And then as a final example:
[QuestionID] [AnswerID]
2 (ethnicity) 2 (black)
3 (car) 23 (lexus)
3 (car) 24 (buick)
This is asking for everyone who is black and owns a lexus or everyone who is black and owns a buick, which would be 2 people.
I know this isn't horribly complicated, but it is the most complex thing I've attempted yet, and any help would be greatly appreciated. I'm having a lot of trouble figuring out how to set up the where clause, and even general direction would be appreciated. There are also about 800,000 records in the respondentprofiles table, so it must be efficient.
The where clause I have set up isn't quite correct, because it will only get the records as if the different questions are being or'd together as opposed to and'ed. So it will return a row for that respondent even if only one answer matches, which is wrong. A particular respondent must meet all the conditions in the condition set to be selected.
Perhaps I need to select into a temp table question at a time or something? Or use some sort of grouping? I am just really confused on where to go with this.
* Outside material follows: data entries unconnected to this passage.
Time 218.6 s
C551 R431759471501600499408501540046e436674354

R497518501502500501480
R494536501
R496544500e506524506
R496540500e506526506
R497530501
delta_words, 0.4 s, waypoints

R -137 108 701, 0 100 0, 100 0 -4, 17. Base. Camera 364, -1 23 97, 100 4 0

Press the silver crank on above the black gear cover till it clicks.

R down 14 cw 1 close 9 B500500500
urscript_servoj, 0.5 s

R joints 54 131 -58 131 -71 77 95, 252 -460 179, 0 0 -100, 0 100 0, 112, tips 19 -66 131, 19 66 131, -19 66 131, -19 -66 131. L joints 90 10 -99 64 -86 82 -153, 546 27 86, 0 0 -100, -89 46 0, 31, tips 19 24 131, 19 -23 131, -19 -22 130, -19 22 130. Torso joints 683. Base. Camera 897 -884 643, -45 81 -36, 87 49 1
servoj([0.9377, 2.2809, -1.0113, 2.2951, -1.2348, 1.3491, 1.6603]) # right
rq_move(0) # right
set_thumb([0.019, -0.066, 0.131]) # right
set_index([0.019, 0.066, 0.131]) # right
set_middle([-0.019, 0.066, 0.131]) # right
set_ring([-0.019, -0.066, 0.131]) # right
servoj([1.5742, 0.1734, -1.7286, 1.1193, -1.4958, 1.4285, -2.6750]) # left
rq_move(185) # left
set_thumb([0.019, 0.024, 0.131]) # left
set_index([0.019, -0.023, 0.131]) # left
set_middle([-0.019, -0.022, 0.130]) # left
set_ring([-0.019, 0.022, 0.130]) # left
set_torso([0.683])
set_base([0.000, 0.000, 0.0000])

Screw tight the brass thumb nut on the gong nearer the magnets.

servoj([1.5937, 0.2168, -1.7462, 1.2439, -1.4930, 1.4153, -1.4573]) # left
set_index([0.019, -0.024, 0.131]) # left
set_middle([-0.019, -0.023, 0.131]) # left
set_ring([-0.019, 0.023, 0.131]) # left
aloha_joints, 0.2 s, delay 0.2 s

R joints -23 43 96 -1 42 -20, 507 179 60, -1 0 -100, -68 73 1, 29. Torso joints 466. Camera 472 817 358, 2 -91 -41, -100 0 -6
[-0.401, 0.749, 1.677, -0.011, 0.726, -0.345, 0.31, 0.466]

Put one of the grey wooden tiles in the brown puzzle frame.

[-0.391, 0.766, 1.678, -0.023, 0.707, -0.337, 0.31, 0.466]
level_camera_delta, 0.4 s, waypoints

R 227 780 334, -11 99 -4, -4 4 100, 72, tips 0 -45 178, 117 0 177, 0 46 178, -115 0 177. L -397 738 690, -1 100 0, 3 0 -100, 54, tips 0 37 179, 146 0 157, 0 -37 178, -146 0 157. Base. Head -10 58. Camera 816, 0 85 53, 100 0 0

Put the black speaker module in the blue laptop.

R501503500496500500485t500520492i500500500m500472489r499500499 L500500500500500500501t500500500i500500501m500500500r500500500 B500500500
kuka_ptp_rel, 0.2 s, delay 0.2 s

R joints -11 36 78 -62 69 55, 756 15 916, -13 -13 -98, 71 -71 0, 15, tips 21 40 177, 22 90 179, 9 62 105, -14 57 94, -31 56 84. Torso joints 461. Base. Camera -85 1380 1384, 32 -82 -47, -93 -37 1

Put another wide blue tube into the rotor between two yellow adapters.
I hope I have provided enough information to adequately demonstrate my dilemma.
The examples below show how to get the respondent IDs of respondents who answered:
To question A, Yes
To question B, No
TO question C, Yes
Assuming you are actually using SQL server (you tagged both mysql and sql server in your question), you can use:
select id
from RespondentProfiles
where QuestionID = 'a'
and AnswerID = 'yes'
intersect
select id
from RespondentProfiles
where QuestionID = 'b'
and AnswerID = 'no'
intersect
select id
from RespondentProfiles
where QuestionID = 'c'
and AnswerID = 'yes'
Or if you are using MySQL you can use:
select id
from RespondentProfiles x
where QuestionID = 'a'
and AnswerID = 'yes'
join (select id
from RespondentProfiles
where QuestionID = 'b'
and AnswerID = 'no') y
on x.id = y.id
join (select id
from RespondentProfiles
where QuestionID = 'c'
and AnswerID = 'yes') z
on y.id = z.id
Just to add to my answer what I put in the comments - there is no need for your conditions table. You do not need to have such a table in order to query for respondents who answers 2+ questions a certain way. You can use inline views and/or subqueries to accomplish that. (or in the case of sql server, the intersect set operator)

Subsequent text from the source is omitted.